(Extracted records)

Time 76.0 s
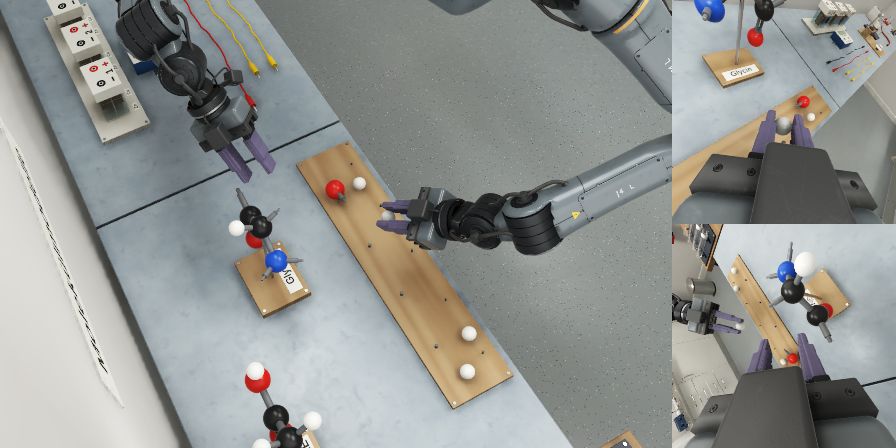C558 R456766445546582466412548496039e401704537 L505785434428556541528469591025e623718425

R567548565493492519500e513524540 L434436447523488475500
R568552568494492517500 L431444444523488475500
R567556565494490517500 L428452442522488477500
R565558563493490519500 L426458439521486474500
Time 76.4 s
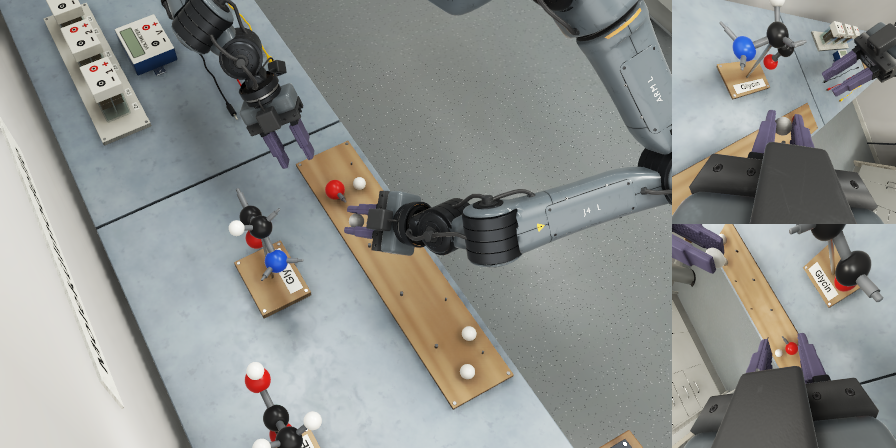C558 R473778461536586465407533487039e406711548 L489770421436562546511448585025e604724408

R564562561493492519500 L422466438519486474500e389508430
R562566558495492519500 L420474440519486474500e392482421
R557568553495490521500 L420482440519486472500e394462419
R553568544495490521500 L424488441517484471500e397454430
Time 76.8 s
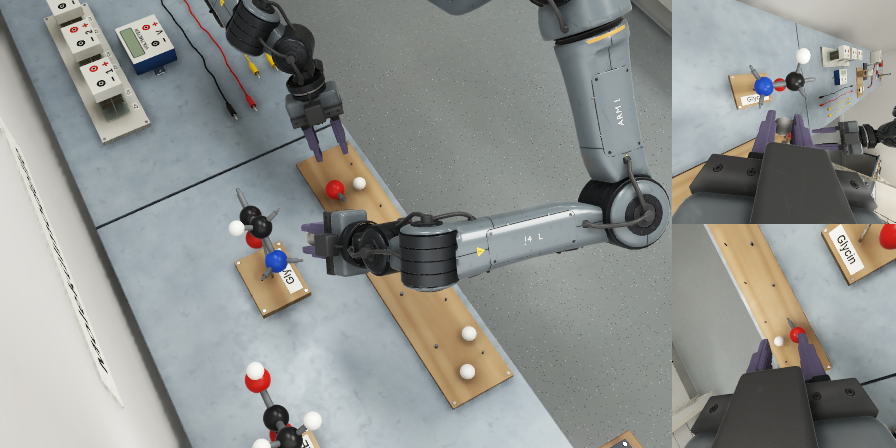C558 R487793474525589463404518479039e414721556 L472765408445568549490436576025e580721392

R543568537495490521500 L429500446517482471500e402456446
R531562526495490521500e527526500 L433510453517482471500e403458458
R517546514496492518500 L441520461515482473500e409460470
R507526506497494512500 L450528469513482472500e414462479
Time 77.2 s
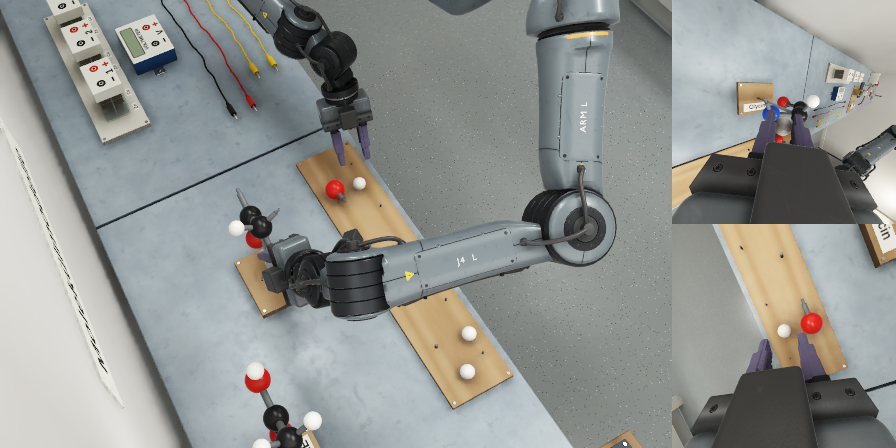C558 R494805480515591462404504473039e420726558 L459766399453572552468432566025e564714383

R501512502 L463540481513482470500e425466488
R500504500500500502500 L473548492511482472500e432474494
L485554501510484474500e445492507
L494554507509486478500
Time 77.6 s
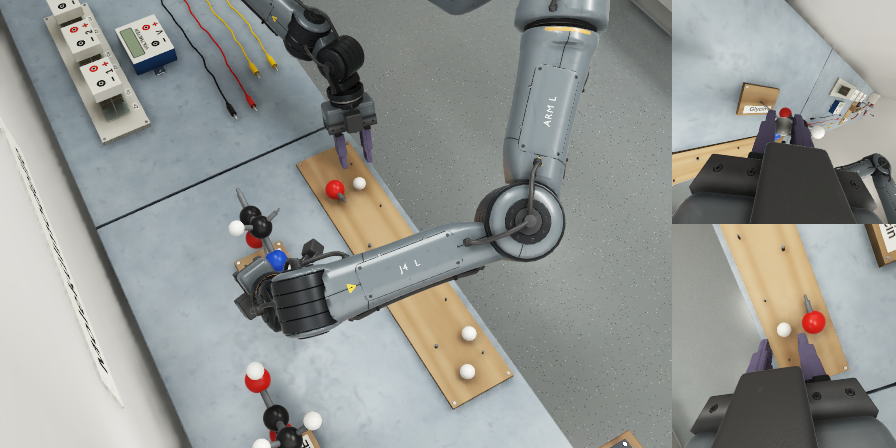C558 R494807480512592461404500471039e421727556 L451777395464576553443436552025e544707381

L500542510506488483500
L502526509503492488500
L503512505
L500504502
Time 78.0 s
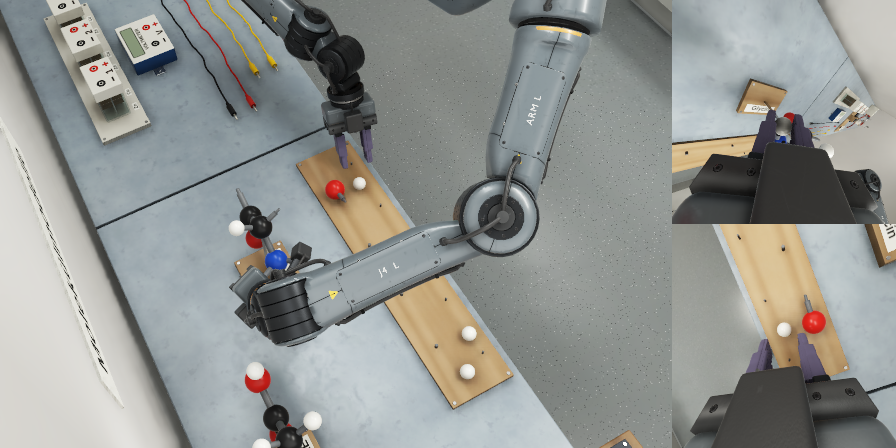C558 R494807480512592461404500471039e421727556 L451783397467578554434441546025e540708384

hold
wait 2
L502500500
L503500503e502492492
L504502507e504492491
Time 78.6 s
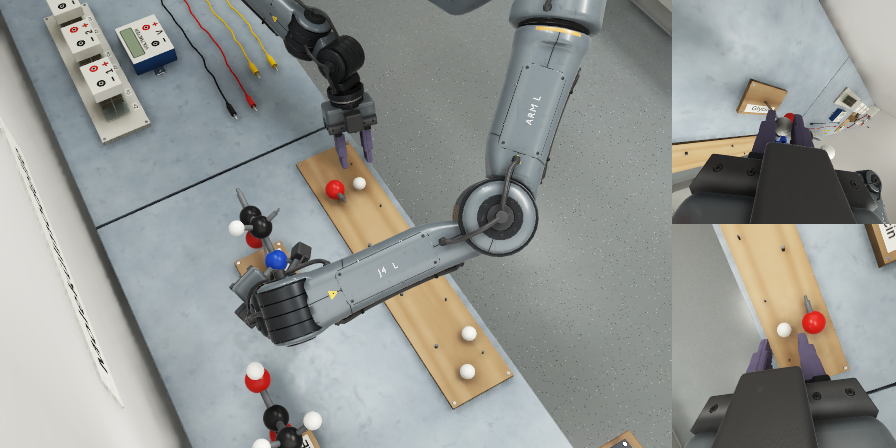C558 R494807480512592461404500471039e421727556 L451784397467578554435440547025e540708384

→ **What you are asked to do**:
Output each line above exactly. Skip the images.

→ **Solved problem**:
Time 76.0 s
C558 R456766445546582466412548496039e401704537 L505785434428556541528469591025e623718425

R567548565493492519500e513524540 L434436447523488475500
R568552568494492517500 L431444444523488475500
R567556565494490517500 L428452442522488477500
R565558563493490519500 L426458439521486474500
Time 76.4 s
C558 R473778461536586465407533487039e406711548 L489770421436562546511448585025e604724408

R564562561493492519500 L422466438519486474500e389508430
R562566558495492519500 L420474440519486474500e392482421
R557568553495490521500 L420482440519486472500e394462419
R553568544495490521500 L424488441517484471500e397454430
Time 76.8 s
C558 R487793474525589463404518479039e414721556 L472765408445568549490436576025e580721392

R543568537495490521500 L429500446517482471500e402456446
R531562526495490521500e527526500 L433510453517482471500e403458458
R517546514496492518500 L441520461515482473500e409460470
R507526506497494512500 L450528469513482472500e414462479
Time 77.2 s
C558 R494805480515591462404504473039e420726558 L459766399453572552468432566025e564714383

R501512502 L463540481513482470500e425466488
R500504500500500502500 L473548492511482472500e432474494
L485554501510484474500e445492507
L494554507509486478500
Time 77.6 s
C558 R494807480512592461404500471039e421727556 L451777395464576553443436552025e544707381

L500542510506488483500
L502526509503492488500
L503512505
L500504502
Time 78.0 s
C558 R494807480512592461404500471039e421727556 L451783397467578554434441546025e540708384

hold
wait 2
L502500500
L503500503e502492492
L504502507e504492491
Time 78.6 s
C558 R494807480512592461404500471039e421727556 L451784397467578554435440547025e540708384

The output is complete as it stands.